On the morning of 23 February 2006 at 05:20 Moscow time, the roof of the Basmanny market collapsed, a fire broke out immediately following the collapse. As a result of the collapse and subsequent fire, up to 68 people were killed. Amongst the dead were citizens of Russia, Georgia, Azerbaijan, Tajikistan and Uzbekistan who worked in the market. A further 33 people received injuries of varying severity. The area of the destruction covered more than 3,000 square metres. 993 people took part in the rescue operation.

Immediately after the incident, a number of explanations appeared: an error in the design of the building, violation of the operating restrictions of the building and inadequate performance of their duty by officials when inspecting the condition of the building. The possibility of a terrorist attack was rejected early on, as stated by the mayor of Moscow Yuri Mikhailovich Luzhkov.

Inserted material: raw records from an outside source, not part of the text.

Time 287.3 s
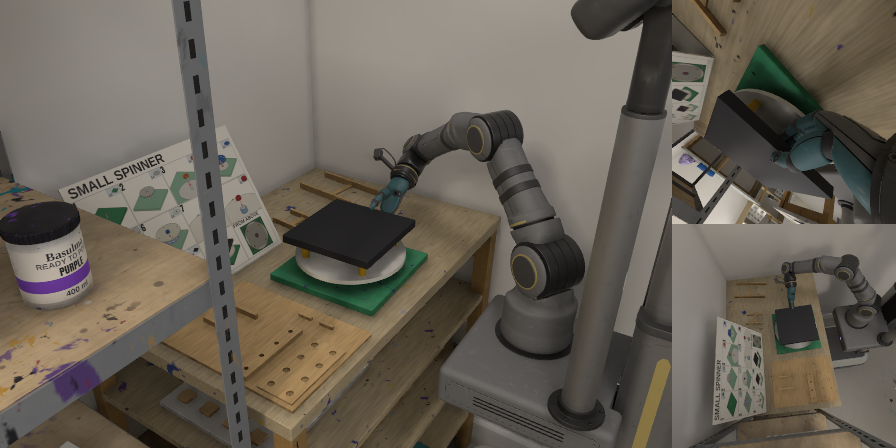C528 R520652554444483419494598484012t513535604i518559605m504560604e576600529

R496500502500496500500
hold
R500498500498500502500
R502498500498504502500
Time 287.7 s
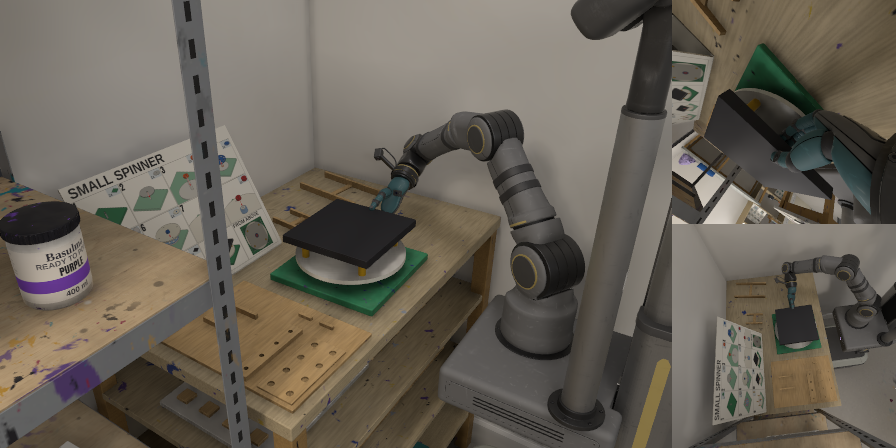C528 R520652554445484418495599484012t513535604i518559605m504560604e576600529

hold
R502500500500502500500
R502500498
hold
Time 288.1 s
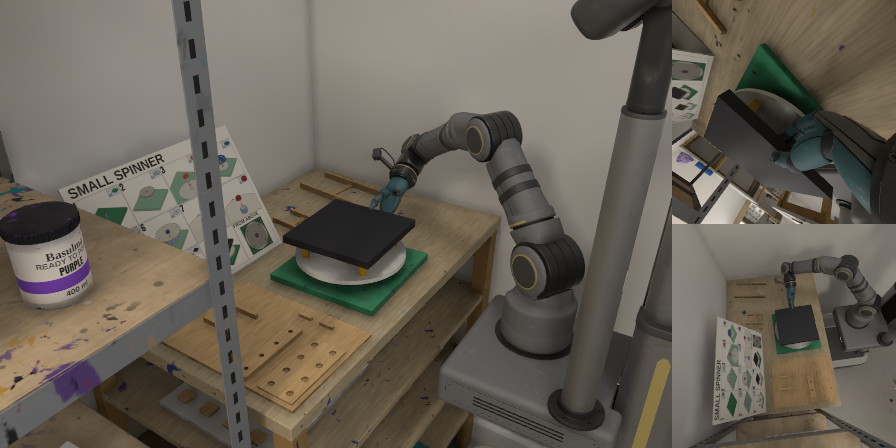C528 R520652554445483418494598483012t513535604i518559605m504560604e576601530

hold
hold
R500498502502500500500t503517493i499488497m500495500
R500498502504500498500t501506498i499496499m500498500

As a result of the collapse of the Bessmany market a criminal case was opened under article 109, part 3 of the criminal code (causing the death of two or more persons by carelessness) and article 293, part 3 (criminal negligence). The day after the collapse the Moscow prosecutors office arrested Mark Mishieva, although the court of the Zamoscvoretskiy district of Moscow, in defiance of the Moscow prosecutors office, released the director of the market from custody on 6 March. At the end of March this decision was upheld by the Moscow city court and the criminal case was suspended.

Another suspect was the original architect, Nodar Kancheli. The architect had already been blamed for causing death by carelessness in 2004, after the collapse of a waterpark he designed called "Transvaal park" which killed 28 people. Subsequently, experts excluded the possibility that the collapse of the market was due to mistakes in the design and suspicion was removed from Kancheli.

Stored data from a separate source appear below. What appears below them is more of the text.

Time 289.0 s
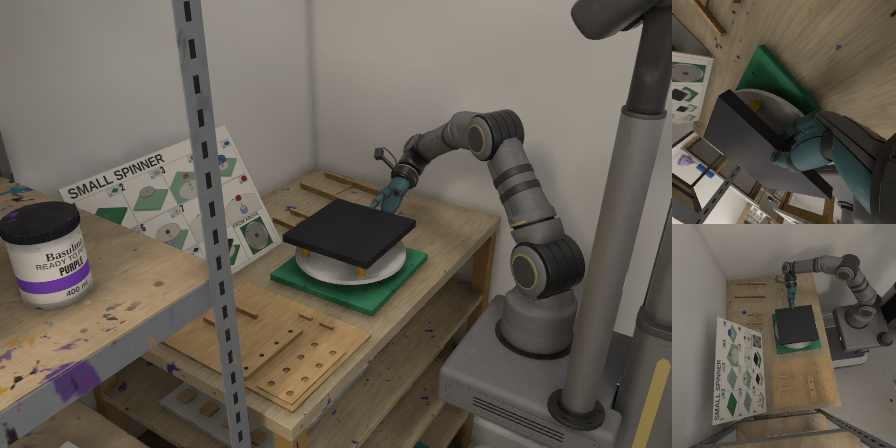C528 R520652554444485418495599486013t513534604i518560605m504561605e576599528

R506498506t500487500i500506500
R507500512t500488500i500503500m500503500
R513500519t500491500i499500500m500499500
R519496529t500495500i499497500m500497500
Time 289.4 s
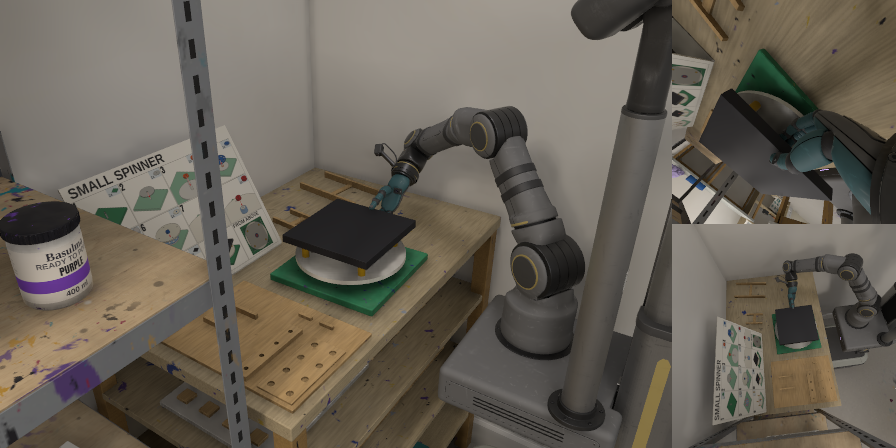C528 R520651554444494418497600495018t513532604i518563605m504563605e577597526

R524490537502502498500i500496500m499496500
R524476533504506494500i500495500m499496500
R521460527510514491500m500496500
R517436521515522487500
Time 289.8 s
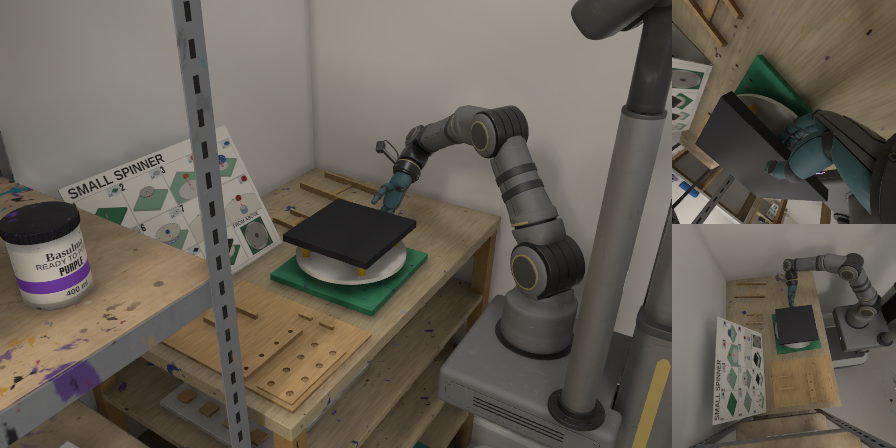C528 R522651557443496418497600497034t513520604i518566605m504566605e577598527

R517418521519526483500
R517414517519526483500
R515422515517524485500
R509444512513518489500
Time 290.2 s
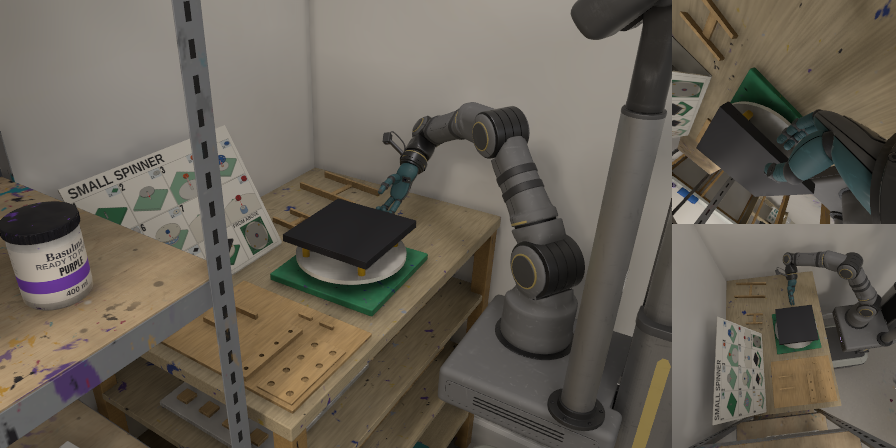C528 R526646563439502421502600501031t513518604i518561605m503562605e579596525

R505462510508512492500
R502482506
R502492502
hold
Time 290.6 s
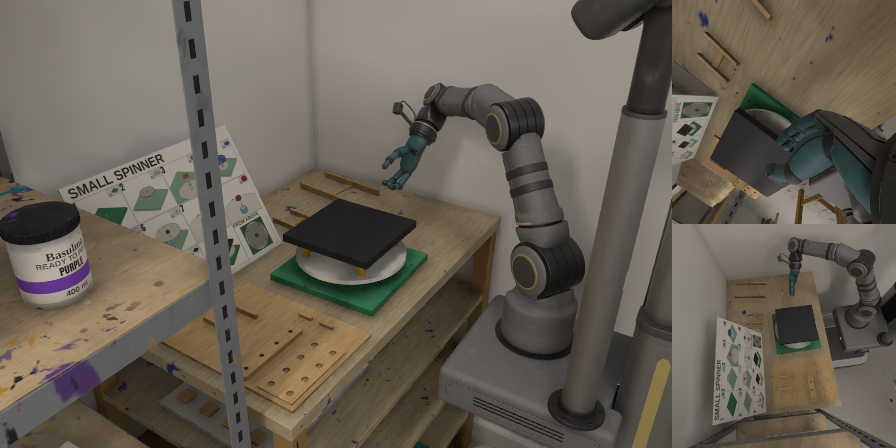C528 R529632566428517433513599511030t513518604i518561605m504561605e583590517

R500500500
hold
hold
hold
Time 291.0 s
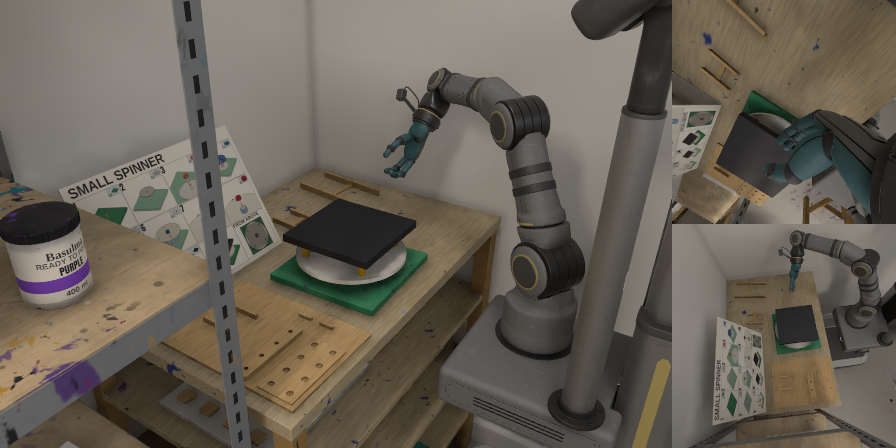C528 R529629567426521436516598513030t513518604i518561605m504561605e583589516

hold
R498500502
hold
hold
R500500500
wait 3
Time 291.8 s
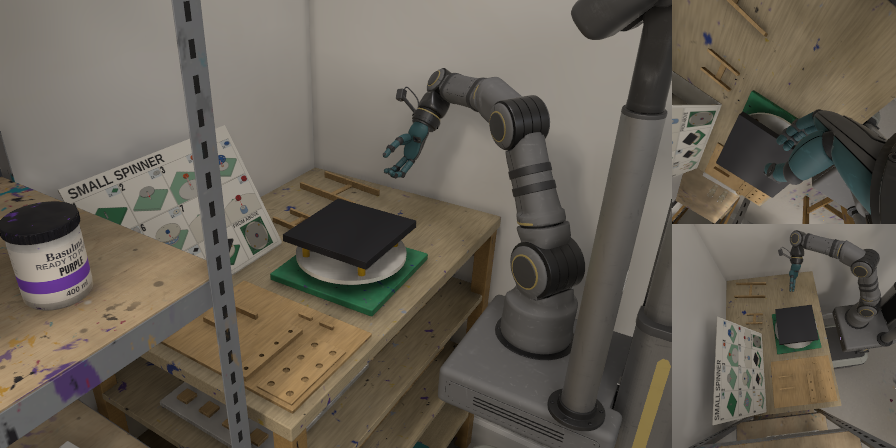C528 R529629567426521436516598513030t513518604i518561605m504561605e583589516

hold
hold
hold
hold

The commission established that the immediate cause of the tragedy was a break in one of the cables that supported the roof. The cable was already vulnerable due to a lack of serious maintenance, was damaged by corrosion and overloaded due to unplanned construction. The insulation in the roof, in the opinion of experts, was: "in places in a waterlogged state and some of the shell bearing elements had corrosive wear of up to 50%".

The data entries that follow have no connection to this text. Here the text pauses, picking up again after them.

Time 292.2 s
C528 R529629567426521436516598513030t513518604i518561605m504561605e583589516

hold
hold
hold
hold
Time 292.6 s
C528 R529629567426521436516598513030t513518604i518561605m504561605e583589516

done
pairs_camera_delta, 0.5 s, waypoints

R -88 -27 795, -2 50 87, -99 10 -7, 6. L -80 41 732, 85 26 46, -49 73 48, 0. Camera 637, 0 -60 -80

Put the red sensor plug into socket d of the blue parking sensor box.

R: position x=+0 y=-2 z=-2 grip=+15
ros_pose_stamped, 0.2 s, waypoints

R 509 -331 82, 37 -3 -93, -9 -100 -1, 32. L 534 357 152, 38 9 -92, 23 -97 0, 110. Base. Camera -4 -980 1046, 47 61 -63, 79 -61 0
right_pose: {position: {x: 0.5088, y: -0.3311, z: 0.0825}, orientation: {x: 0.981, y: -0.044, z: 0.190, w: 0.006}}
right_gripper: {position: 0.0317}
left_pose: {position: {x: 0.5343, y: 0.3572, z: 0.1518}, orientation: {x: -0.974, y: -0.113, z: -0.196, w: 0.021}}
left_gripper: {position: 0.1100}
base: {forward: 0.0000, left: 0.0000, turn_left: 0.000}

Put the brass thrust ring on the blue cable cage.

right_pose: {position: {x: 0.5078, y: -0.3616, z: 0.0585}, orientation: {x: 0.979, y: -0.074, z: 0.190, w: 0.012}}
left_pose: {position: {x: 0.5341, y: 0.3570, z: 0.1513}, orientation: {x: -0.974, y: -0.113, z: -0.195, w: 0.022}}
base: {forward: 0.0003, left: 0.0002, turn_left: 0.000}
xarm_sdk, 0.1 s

On 21 April 2006, Bessmany market state unitary enterprise was closed down and the employees were made redundant. After the wreckage of the collapse had been cleared away from the area of the former market, the press announced various projects for the site – a museum of modern art, a library, or a shopping centre. In 2014, the committee for architecture and city planning for the city of Moscow announced the possibility of building a residential building, a sports complex with swimming pool, a public square and a new building for the Goethe German Cultural Centre, but this project was never realised.

In 2008, it was announced that the investigation into the collapse of the Bassmany market had not found anyone to be at fault. In 2009, Mark Mishiev was re-arrested on the same charges but quickly released. In 2010, the general prosecutors office of the Russian Federation, Yuri Yakovlevich Chaika sent the case for further investigation. As of 2018, this investigation was not yet completed.

In 2018, a car park was constructed on the site of the former market. The address of a plot of land (Baumanskaya street, building 47/1) was indicated as the construction site of an affordable housing development as part of the "Moscow housing regeneration programme (2017)".
The building will consist of five sections with a maximum height of 10 stories. Externally, the building will be decorated in black and white with arched windows.